Friday, July 25, 2014

All This Darkness


Originally Posted Saturday, November 9, 2013

My world is cluttered with objects I no longer see.  They have become part of the landscape.  I look at the sideboard in the dining room where I sit every morning as I write for this blog.  It is a mess of glass that has been placed there over time--by who?  Me?  The so-called maids?  There is a big candle on the floor beneath it and a--what do I call it?--a plaque of some sort that says "Welcome."  Three empty vases sit in the windowsill.  Just outside the arch that leads to the living room, a pile of framed pictures sits in front of a pile of books.  A framed photograph leans against the wall.  Beyond that, another table with an empty vase, a pile of books.  A candle holder that I do not like sits on a side table.  I have been blind.  I will decide what to do with all of that today.  It is not a sign of mental health, I think, to have such piles of unscrutinized things.  I shall scrutinize. 

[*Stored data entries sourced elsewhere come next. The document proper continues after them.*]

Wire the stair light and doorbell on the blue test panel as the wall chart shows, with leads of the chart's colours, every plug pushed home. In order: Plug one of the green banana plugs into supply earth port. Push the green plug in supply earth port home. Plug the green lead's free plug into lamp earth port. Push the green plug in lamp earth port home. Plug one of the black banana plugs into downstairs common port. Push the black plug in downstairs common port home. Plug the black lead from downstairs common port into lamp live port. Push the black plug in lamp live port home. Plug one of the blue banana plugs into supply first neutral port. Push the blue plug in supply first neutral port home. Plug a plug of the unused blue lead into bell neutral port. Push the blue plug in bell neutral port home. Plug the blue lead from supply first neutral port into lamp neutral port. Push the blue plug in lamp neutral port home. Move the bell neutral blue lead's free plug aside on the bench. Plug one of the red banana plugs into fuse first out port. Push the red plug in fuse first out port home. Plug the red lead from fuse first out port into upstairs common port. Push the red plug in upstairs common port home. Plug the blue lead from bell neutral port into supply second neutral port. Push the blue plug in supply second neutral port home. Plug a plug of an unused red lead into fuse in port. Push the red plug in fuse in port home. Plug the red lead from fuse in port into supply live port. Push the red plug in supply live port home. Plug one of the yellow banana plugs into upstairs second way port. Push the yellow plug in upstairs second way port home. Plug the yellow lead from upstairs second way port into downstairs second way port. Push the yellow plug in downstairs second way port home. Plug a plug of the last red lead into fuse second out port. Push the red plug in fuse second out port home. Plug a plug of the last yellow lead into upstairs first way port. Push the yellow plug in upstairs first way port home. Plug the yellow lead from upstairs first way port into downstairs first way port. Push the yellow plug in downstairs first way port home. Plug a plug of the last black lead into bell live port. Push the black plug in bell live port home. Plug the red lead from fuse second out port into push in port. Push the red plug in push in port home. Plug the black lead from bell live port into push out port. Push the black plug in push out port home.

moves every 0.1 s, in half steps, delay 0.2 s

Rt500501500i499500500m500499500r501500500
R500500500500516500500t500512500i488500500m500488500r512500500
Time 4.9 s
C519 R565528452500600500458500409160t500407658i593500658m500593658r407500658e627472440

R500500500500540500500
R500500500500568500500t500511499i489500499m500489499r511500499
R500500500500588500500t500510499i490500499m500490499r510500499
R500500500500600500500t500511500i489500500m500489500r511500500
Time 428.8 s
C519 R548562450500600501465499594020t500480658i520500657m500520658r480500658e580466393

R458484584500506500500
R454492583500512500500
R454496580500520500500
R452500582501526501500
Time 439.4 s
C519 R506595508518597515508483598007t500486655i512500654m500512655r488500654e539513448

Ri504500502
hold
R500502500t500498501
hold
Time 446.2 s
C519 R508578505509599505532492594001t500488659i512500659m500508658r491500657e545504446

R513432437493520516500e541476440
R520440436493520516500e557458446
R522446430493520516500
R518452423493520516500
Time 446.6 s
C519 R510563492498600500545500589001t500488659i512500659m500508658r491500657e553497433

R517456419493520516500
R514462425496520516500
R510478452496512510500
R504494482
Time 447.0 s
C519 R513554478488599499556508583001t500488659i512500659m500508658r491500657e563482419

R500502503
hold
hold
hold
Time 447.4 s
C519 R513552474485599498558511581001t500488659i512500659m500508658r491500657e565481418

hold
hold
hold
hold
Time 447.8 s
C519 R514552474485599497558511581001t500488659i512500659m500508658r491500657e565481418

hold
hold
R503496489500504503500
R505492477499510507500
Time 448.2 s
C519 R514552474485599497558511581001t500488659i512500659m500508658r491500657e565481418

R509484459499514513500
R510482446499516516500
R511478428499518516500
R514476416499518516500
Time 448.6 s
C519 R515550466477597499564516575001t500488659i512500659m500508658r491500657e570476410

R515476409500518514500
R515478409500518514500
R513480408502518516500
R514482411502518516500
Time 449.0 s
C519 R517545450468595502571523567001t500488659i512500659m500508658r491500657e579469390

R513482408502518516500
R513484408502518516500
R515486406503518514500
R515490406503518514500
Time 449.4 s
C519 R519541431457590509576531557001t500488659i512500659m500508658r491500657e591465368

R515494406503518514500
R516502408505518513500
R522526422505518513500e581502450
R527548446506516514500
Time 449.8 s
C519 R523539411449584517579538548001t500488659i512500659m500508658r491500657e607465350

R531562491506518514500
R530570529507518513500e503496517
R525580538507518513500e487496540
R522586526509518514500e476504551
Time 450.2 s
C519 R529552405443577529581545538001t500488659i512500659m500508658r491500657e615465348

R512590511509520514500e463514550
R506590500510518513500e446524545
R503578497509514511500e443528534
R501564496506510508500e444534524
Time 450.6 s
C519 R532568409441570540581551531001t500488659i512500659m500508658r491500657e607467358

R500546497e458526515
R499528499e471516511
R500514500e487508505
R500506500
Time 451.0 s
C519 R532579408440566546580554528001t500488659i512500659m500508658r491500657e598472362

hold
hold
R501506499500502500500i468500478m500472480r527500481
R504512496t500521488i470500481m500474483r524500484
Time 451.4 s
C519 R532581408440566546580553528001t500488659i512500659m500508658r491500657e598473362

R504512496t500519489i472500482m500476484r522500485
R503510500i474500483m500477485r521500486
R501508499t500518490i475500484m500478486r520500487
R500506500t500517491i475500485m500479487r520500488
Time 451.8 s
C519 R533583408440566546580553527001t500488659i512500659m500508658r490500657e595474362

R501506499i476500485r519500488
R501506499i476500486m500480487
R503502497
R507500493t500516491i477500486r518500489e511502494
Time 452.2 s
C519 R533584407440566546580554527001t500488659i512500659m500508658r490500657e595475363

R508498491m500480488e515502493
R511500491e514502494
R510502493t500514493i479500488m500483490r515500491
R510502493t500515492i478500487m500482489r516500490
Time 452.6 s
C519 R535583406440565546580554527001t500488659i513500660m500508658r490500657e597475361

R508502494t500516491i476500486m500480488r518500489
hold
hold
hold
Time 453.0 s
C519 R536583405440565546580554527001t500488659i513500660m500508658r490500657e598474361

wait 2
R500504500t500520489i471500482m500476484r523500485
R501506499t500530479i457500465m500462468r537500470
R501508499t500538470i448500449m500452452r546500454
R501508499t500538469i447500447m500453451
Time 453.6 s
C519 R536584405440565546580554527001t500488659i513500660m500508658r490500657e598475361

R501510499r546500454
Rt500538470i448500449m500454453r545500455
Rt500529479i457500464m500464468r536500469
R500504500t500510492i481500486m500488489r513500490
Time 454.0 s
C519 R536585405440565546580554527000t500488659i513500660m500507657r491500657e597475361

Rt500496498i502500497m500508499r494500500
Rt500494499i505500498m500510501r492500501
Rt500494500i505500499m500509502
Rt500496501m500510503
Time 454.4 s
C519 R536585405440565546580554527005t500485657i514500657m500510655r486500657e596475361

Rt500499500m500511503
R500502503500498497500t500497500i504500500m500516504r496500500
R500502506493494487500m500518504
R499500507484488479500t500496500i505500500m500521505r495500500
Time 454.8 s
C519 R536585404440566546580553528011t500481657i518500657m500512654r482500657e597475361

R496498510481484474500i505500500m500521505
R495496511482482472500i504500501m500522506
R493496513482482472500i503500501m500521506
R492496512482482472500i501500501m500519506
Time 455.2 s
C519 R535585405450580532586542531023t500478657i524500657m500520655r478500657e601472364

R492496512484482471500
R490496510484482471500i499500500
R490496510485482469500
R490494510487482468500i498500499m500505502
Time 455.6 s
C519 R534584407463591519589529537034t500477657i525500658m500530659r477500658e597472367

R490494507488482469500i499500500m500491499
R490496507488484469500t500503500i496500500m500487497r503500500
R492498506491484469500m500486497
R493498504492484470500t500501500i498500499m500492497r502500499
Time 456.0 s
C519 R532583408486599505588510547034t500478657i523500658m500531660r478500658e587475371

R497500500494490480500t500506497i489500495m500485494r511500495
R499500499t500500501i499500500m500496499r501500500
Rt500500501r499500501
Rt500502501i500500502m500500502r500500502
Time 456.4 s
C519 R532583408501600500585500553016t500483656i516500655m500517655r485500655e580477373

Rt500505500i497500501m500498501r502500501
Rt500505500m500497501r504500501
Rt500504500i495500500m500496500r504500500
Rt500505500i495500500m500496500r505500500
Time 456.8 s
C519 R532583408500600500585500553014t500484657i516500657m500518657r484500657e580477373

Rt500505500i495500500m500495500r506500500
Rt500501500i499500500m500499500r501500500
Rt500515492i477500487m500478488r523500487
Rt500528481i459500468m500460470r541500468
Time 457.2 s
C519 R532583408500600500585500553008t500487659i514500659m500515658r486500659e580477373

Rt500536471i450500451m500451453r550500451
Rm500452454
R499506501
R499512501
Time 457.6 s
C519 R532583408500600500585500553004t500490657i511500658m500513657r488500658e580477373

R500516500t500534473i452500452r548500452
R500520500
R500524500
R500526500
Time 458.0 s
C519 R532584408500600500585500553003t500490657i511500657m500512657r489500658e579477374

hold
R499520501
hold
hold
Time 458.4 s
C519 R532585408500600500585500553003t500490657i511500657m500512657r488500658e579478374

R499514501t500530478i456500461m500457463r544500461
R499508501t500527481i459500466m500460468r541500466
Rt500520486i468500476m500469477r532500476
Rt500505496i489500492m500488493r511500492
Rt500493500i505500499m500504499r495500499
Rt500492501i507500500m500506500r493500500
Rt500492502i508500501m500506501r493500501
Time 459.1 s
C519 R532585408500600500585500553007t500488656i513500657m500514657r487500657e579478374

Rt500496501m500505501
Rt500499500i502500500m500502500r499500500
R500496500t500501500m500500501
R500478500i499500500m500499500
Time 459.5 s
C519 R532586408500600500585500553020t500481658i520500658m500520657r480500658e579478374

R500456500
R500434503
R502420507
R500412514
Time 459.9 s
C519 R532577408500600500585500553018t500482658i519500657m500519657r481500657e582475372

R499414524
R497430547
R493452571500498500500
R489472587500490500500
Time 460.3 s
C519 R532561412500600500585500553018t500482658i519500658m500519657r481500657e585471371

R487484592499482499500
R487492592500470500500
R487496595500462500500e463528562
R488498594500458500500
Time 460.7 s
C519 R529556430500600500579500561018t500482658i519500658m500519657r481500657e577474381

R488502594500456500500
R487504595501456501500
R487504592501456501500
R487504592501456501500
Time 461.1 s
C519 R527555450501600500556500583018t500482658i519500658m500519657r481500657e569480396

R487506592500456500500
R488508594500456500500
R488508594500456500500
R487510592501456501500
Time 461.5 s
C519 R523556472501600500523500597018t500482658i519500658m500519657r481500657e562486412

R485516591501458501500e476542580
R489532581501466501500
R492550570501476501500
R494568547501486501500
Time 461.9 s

All this darkness.  I came home from the gym at five last night.  I had not eaten all day, so there was no idea of finding someone who might want to go to dinner.  I had to cook.  I was finished eating by six.  The light was going, going. . . gone.  I poured a drink and began watching a movie.  I woke up.  Eight.  I tried another.  I woke up.  Ten.  I went to bed.  I woke up.  Seven.  How many hours does that add up to?  I am exhausted by something.  Perhaps it is the dark, though that is only a partial answer.  I have lost my focus, I feel.  I am pointless. 

I have a studio I do not use.  I just bought a printer that I only service.  I will force myself to buy some badly needed clothes today.  I need a rug for the kitchen.  I will get an early start.  I do not want to do these things but I have been afraid of my cameras.  I think of walking with them, of getting started, but I cannot bring myself to touch them.  I have ideas that I let rot on the vine.  I've been like this before, I think.  Is it the holiday season that is doing this?  Perhaps.  But it is more. 

I shall go into the world now.  It will, I feel, be horrible.